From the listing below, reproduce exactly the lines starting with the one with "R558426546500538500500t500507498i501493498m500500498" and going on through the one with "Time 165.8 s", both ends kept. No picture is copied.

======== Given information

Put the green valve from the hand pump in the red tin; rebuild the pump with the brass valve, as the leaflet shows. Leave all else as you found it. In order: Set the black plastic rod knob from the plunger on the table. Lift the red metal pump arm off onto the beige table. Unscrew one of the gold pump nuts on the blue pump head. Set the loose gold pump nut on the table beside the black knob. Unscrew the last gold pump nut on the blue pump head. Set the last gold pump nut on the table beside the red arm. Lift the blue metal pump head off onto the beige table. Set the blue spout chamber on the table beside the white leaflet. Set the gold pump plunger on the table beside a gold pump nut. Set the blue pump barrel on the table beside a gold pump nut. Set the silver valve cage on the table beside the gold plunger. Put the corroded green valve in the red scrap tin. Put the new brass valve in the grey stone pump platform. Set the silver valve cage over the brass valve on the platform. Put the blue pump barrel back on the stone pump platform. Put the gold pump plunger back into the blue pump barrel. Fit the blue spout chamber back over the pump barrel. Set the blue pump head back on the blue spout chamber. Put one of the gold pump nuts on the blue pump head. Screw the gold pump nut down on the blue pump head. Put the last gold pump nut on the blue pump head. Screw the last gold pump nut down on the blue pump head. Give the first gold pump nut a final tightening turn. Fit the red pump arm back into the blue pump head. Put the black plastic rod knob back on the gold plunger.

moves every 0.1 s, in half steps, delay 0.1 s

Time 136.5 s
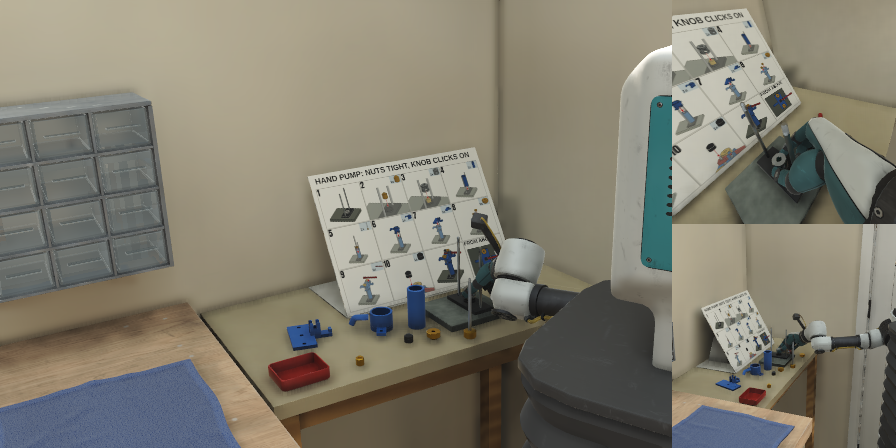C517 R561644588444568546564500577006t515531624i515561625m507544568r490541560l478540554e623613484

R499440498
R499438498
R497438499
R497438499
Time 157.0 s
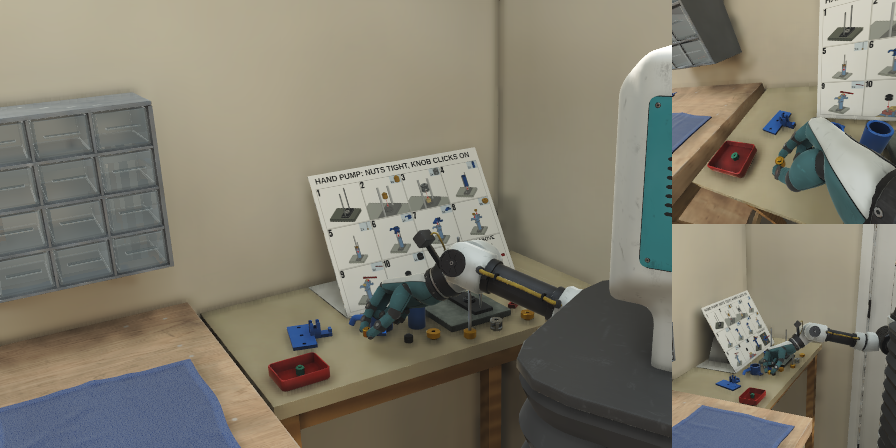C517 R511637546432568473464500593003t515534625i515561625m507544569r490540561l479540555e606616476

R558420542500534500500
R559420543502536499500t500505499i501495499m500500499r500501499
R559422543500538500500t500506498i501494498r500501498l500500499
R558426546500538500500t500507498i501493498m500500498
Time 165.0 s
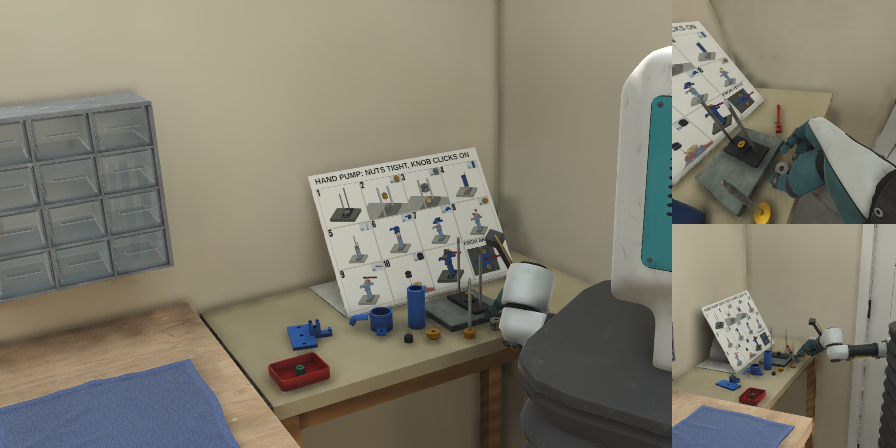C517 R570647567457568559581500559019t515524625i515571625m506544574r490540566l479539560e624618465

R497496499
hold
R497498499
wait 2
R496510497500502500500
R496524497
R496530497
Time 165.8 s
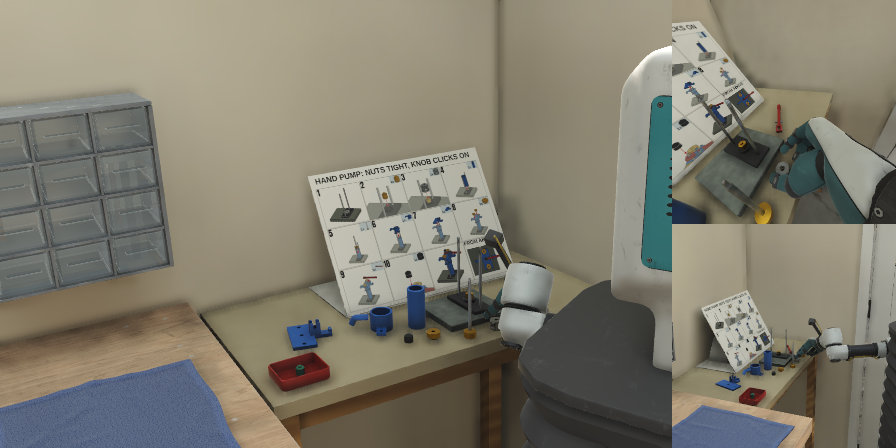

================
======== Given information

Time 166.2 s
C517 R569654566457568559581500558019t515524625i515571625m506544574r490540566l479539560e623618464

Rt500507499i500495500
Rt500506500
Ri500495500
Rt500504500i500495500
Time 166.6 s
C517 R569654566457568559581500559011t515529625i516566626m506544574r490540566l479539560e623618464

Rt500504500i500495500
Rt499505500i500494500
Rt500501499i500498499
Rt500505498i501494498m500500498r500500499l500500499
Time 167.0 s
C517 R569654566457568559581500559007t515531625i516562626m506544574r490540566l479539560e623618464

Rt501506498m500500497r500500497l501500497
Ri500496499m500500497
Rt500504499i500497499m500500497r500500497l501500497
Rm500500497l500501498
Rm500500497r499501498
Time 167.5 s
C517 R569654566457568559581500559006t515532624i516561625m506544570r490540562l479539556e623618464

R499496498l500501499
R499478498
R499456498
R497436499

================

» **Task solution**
R558426546500538500500t500507498i501493498m500500498
Time 165.0 s
C517 R570647567457568559581500559019t515524625i515571625m506544574r490540566l479539560e624618465

R497496499
hold
R497498499
wait 2
R496510497500502500500
R496524497
R496530497
Time 165.8 s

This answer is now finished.